Dongnan Wu
2026
Progressive Planning and Reinforced Reasoning: Large Language Model-Guided Multi-hop Question Answering over Knowledge Graph
Xiang Li | Runhai Jiao | Ruifan Li | Dongnan Wu | Ruojiao Qiao | Lei Liu
Findings of the Association for Computational Linguistics: ACL 2026
Xiang Li | Runhai Jiao | Ruifan Li | Dongnan Wu | Ruojiao Qiao | Lei Liu
Findings of the Association for Computational Linguistics: ACL 2026
Reinforcement learning, with its interpretable path reasoning, has emerged as a promising paradigm for multi-hop question answering over knowledge graphs. However, existing approaches suffer from two inherent limitations: (1) lacking effective intermediate guidance, agents often fall into aimless exploration when confronted with complex multi-hop questions; and (2) policy networks focus on local neighborhood information, making it difficult to anticipate the long-term consequences of decisions.
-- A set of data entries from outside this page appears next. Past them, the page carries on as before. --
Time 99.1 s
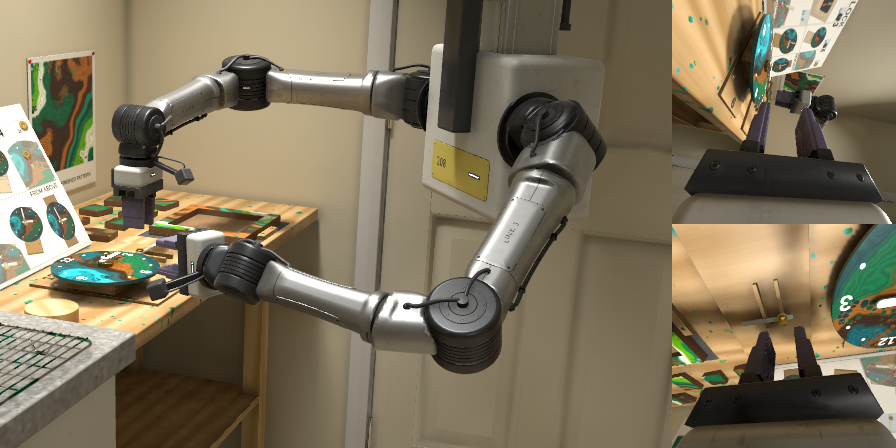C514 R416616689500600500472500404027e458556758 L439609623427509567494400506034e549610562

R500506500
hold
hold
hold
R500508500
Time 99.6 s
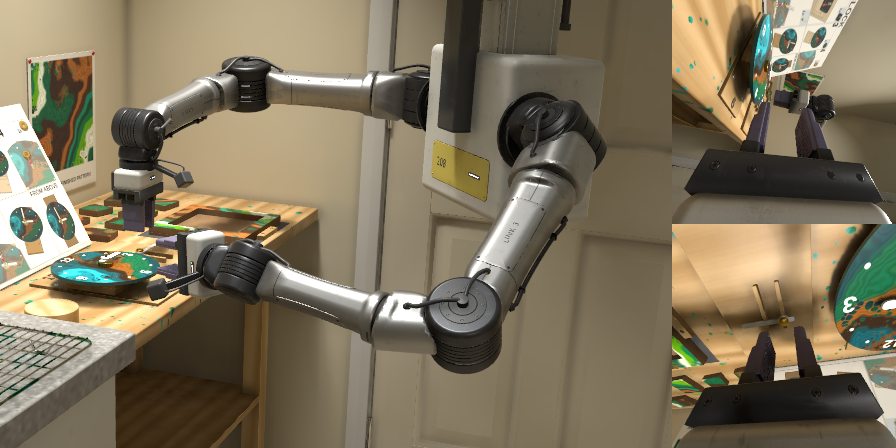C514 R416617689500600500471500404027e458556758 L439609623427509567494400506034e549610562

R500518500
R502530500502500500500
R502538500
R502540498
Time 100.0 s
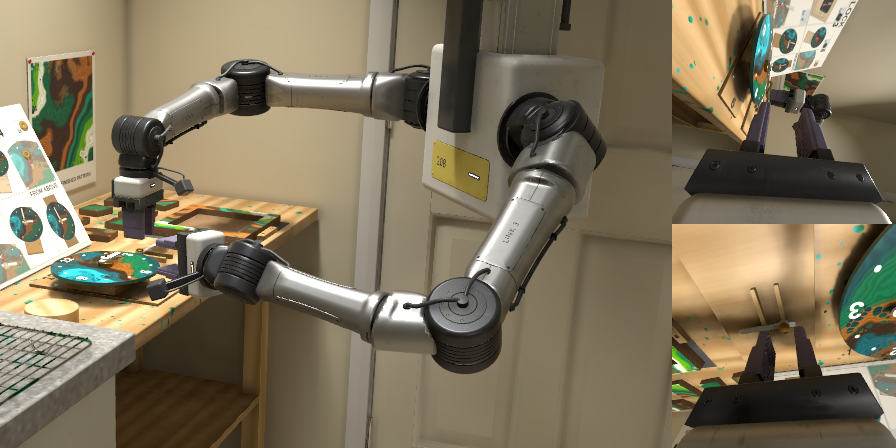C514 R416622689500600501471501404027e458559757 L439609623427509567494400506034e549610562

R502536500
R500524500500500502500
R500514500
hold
To address these challenges, we propose a Progressive Planning and Reinforced Reasoning (PPRR) framework. Specifically, we introduce large language models as multi-hop reasoning planners, converting decomposed sub-question sequences into stepwise decision guidance and thereby granting the agent human-like, step-by-step problem-solving capabilities. In addition, we design a structure-aware lookahead policy network, which explicitly models inter-node dependencies along the multi-hop reasoning process and performs lookahead value evaluations for candidate actions, thereby enhancing the agent’s global state awareness and decision foresight in complex environments. Finally, we conducted extensive experiments on four public multi-hop question answering benchmarks and one domain-specific dataset. The results demonstrate that our framework surpasses state-of-the-art methods while demonstrating strong generalization.